SUMMARY OF THE INVENTION
[ 0003] The training aid of this invention is a compact, portable, comprehensive golf practice aid, designed to be used by any golfer, using any club, at indoor or outdoor practice venues, with or without the aid of an instructor, to learn and improve most aspects of the golf swing. The invention uses sensors to detect transmissions emitted from a stance/target reference bar, producing a plurality of narrow fast response break-beam type sensors to detect club position and motion. The stance/target reference bar serves as a reference for the user to position his or her feet relative to the ball and target. After detecting the start of a backswing, the device emits an adjustable sensory cue to assist the user in perfecting the tempo of the swing. During the swing, the training aid can produce a high intensity ultra short duration burst of ultraviolet (UV) energy, invisible to the naked eye, which is focused on the hitting area. The UV burst can be selectively triggered by any of the break-beams. This UV pulse source is used in conjunction with certain materials located on the face and/or upper surface portions of the club head, and which fluoresce brightly under ultraviolet energy. The UV pulse highlights and "freezes" an image of only the club head and ball, which is retained on the user's retina for only an instant, without lighting the surrounding area and without distracting nearby golfers.

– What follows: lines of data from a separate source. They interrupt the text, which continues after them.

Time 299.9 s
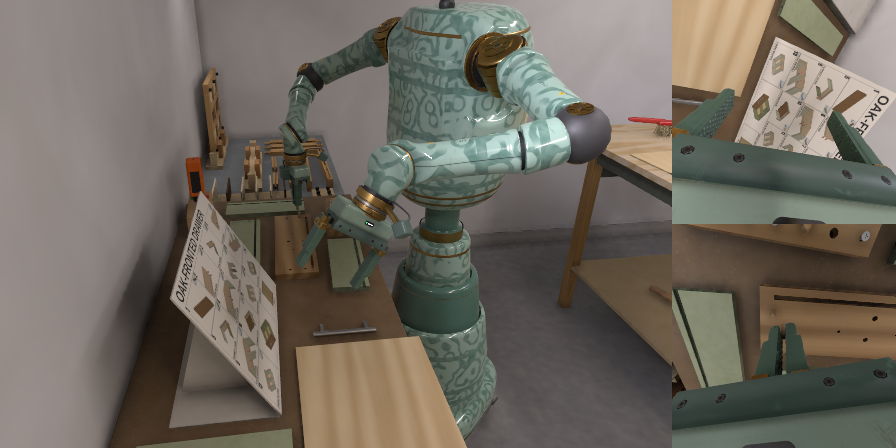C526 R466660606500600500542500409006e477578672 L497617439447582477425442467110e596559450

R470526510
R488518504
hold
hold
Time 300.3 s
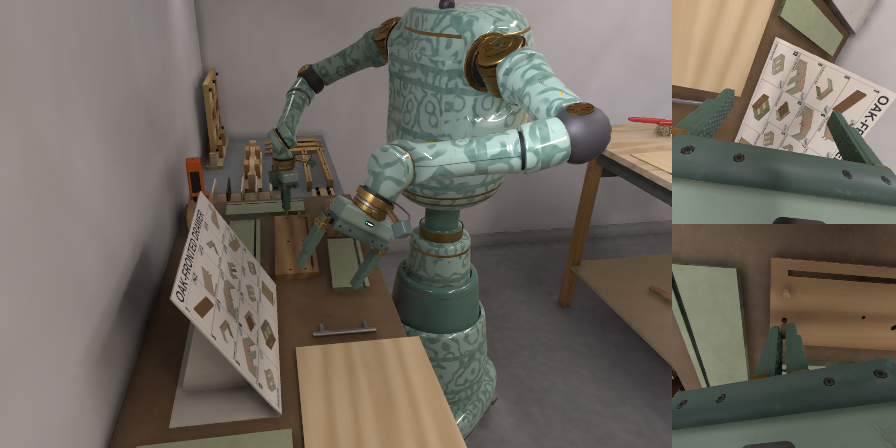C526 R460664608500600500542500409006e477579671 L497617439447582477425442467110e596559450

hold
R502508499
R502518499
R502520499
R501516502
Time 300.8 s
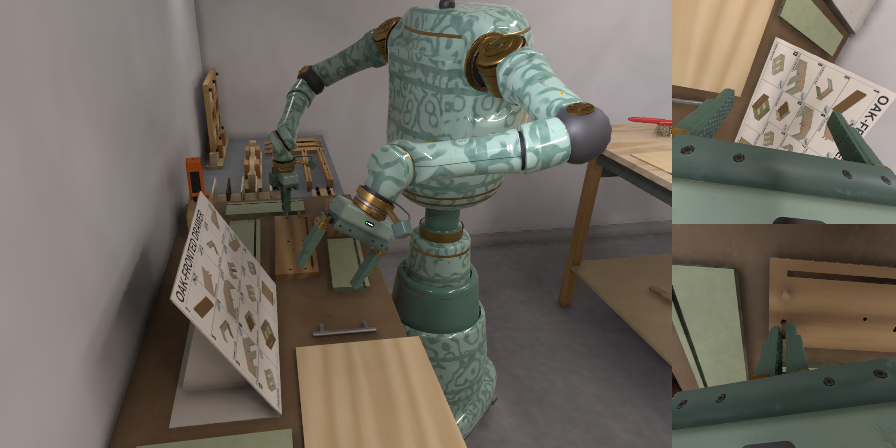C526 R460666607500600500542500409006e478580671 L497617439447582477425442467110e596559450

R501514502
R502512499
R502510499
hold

BRIEF DESCRIPTION OF THE DRAWINGS
[0004] FIGURE 1 is an isometric view of one embodiment of the invention in the right- handed configuration.
[0005] FIGURE 2 is a view of one embodiment of the invention from the right-handed user's perspective.
[0006] FIGURE 3 is an example of one embodiment of the control panel from the right- handed user's perspective.
[ 0007] FIGURE 4 is an example of one embodiment of the invention in which the stance/target reference arm is attached to the main body by a flexible means.
DETAILED DESCRIPTION
[ 0008 ] Throughout this specification, the terms "a" and "an" and variations thereof represent the phrase "at least one." In all cases, the terms "comprising", "comprises" and any variations thereof should not be interpreted as being limitative to the elements listed thereafter. Unless otherwise specified in the description, all words used herein carry their common meaning as understood by a person having ordinary skill in the art. In cases where examples are listed, it is to be understood that combinations of any of the alternative examples are also envisioned. The scope of the invention is not to be limited to the particular embodiments disclosed herein, which serve merely as examples representative of the limitations recited in the issued claims resulting from this application, and the equivalents of those limitations.
[ 0009] All components for the training aid may be configured to accommodate both left- and right-handed users, and should be construed merely as design preferences in their placements. The training aid may comprise a main body (1) for housing or supporting components. In one embodiment, the main body comprises a top and opposing bottom, two opposing ends, and two opposing sides. The main body may be comprised of any suitable durable, rigid material or combination of materials which are readily apparent to any person having skill in the art. Examples of appropriate materials include, but are not limited to woods, metals, plastics, fiberglass, resins, and the like. The main body may have one or more optional components (not shown) attached to the bottom for stabilizing the training aid on uneven surfaces. Stabilizing components may include, for example, pegs, wheels, castors, feet or legs which may further optionally retract, extend, or adjust independently to multiple lengths. In one embodiment, the main body may be formed into a permanent or semi-permanent structure such as a concrete enclosure or wall.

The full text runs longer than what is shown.